To the barefoot boy tramping two and a half miles home from the golf course, the lightning bugs looked like ghosts. They would go with him to all the big cities of the world. “I never got tired of walking up that road,” he said. “I just got tired of walking up that road broke.”
In 1999, behind the home in Houston where Sanders lived with a white cat, I stayed in his guesthouse, a tired place with old bedding where at different times Frank Sinatra, Dean Martin. and Spiro Agnew slept. In Doug’s living room, I told him my Julius Boros story. Setting a record for non sequiturs, he immediately launched into an account of how he and a girl from the seventh grade made love stand
ing up behind a Hammond Map of the World after the teacher left the classroom.

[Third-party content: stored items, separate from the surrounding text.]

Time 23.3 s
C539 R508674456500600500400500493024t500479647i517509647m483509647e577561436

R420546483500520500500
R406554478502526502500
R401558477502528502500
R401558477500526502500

He didn’t get the message.
“I arrived at the Country Club at Brookline in nineteen sixty-three,” Palmer said, “imbued with all things Francis Ouimet, just as the USGA intended.” Fifty years earlier, Ouimet, a 20-year-old amateur (and commoner) who resided on Clyde Street across the way from the 17th hole, defeated the British aristocracy, Harry Vardon and Ted Ray, in an 18-hole playoff that redrew the economic image of golf and redefined amateurism. Ouimet and his 10-year-old caddie, Eddie Lowery, became the new image of the sport and, eventually, a postage stamp. “Then, wouldn’t you know it?” Palmer said. “For the first time in the history of the U.S. Open, not one amateur made the cut.”

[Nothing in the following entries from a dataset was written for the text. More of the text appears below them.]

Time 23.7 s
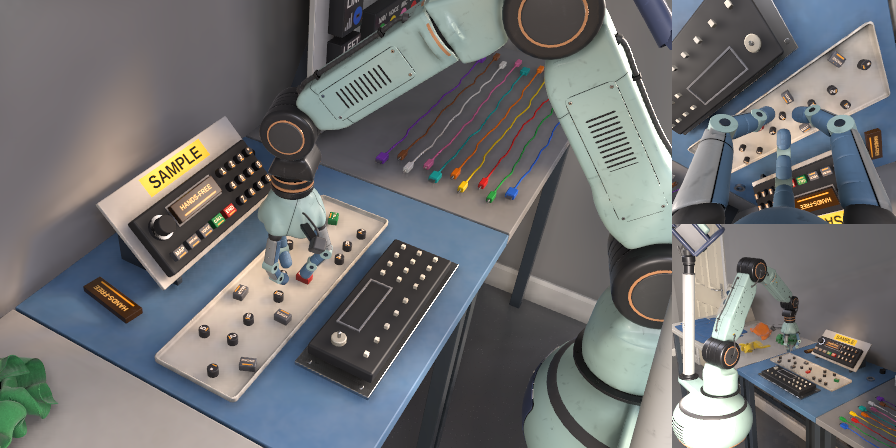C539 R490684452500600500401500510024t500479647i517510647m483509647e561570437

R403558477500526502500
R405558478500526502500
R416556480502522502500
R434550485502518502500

The defending champion, Nicklaus, missed it, too. Invited into the press tent Thursday, Jack opened the questioning by asking a question of his own: “What do you guys want to know from a seventy-six shooter?”
“Nicklaus or myself might have been the Las Vegas favorite,” Palmer said, “but the players saw Boros coming from a great distance that spring. He had won at Colonial with an amazing score for Colonial—what was it? [279]—and the Buick at Grand Blanc [Mich.] with an even more impressive total [274]. There were some in the locker room who thought those four rounds of golf could well have been the best ever played. But I liked Brookline and my chances. Old-style driving course. Small greens. And I had just won a playoff with Paul Harney in the Thunderbird Classic at another old-style, tree-lined course, Westchester.”